Samstag ist Aufräumtag. Er hat mit einem Landsmann Reinigungsdienst in seinem Zehn-Bett-Zimmer. Keine Freude bereiten ihm dabei die sanitären Anlagen: "Stark versifft!", sagt er. Die Immigranten wohnen in flachen Fertighäusern, die Dächer sind mit Isoliermaterial gegen die Hitze gedeckt, die Zwischenwände aus Pressspan und Holz. Das Lager befindet sich in einem Wäldchen, die Zufahrtsstraße ist von blühenden Büschen gesäumt.

Wer gewalttätig wird, fliegt raus

Um 18.00 Uhr begann das Fußballturnier des Lagers. Oumar Bah ist zwar schlank und sportlich, aber Fußball ist nicht sein Ding. "Zu brutal", sagt er. Er läuft lieber, auch schwimmt er gern. Fast jeden Samstagabend finden Sportturniere in dem Lager statt, die jungen Männer müssen sich austoben. Ihr Duchschnittsalter liegt bei knapp 23, jeder fünfte hat Abitur. Die Lagerleitung achtet darauf, dass es beim Fußball oder Basketball keine national zusammengesetzten Mannschaften gibt.

Der Direktor hält eine kurze Ansprache über Fairplay, nicht nur im Sport.

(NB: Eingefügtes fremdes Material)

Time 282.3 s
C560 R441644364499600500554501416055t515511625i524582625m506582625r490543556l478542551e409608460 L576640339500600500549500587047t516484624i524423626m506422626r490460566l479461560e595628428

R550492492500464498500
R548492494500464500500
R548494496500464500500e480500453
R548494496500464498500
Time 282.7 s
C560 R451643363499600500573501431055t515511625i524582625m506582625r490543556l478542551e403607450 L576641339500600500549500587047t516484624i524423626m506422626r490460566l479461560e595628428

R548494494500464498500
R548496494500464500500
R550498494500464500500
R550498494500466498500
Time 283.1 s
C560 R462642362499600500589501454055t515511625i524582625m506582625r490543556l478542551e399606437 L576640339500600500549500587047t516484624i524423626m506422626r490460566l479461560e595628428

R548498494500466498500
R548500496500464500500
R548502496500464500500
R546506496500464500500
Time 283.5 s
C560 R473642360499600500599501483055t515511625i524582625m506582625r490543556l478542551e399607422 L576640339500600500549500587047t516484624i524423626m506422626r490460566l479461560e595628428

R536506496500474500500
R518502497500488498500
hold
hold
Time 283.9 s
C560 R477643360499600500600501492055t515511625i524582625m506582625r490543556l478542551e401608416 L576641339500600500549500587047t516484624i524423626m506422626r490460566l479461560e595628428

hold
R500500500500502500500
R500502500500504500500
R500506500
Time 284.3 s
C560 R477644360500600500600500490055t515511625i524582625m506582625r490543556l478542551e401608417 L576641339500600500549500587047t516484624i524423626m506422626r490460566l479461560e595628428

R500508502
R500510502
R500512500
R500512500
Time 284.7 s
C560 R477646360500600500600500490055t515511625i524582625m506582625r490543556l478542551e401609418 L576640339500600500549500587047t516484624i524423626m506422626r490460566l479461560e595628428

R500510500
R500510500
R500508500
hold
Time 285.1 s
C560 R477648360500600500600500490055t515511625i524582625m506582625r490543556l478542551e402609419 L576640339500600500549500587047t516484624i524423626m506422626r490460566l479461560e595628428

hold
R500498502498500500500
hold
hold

Doch warnt er auch immer wieder: "Wer gewalttätig wird, fliegt raus!" Abschiebung! "Das funktioniert", sagt Oumar Bah. In den sechs Monaten, die er dort oben auf dem Berg gewohnt hat, gab es keine schwerwiegenden Zwischenfälle.

Sonntag

Gegen 13 Uhr geht Oumar Bah mit einer kleinen Gruppe zum Ende des Nordstrandes, um ein paar Runden zu schwimmen. Weiter gehen sie nicht, denn an den Strandabschnitten näher am Zentrum wurde ihm schon klar gemacht, dass das ein Platz "nur für Spanier" sei. Im Internet hat er Informationen gesucht, in welchen EU-Ländern es am wenigsten Rassismus gebe. Er zählt sie auf: "Irland, Schweden, Deutschland." Und er weiß, warum das in Deutschland so ist: "Andschela Merkel sorgt dafür, dass die Afrikaner anständig behandelt werden."

Kurz vor 18.00 Uhr findet sich mindestens die Hälfte der Lagerbewohner am Fußballplatz ein, auch Oumar Bah ist dabei. Die Auswahl des Lagers tritt gegen eine Elf der Guardia Civil an, der nationalen Polizei, die gegen illegale Immigration vorgehen soll und dies oft genug überaus hart tut. Die Afrikaner gewinnen haushoch, die Polizisten gratulieren ihnen und klopfen ihnen auf die Schultern.

Montag

Um 10 Uhr wieder Termin beim Direktor. Er unterrichtet eine Gruppe von 22 Mann, dass es am Mittwoch mit der Fähre am Felsen von Gibraltar vorbei nach Algeciras geht. Jubel bricht aus, der Direktor aber schaut ernst, wie Oumar Bah bemerkt.

Nach dem Essen geht er noch einmal in die Stadt. In der städtischen Schule für Fremdsprachen beginnt um 16.00 Uhr der Anfängerkurs Deutsch. Oumar Bah kommt nur, um sich von der Lehrerin, einer Spanierin, und den Mitschülern zu verabschieden. Die Immigranten dürfen kostenlos an den Kursen teilnehmen, aber nur wenige nehmen die Gelegenheit wahr. Oumar Bah sagt: "Vielleicht kann ich ja in Deutschland richtig Deutsch lernen."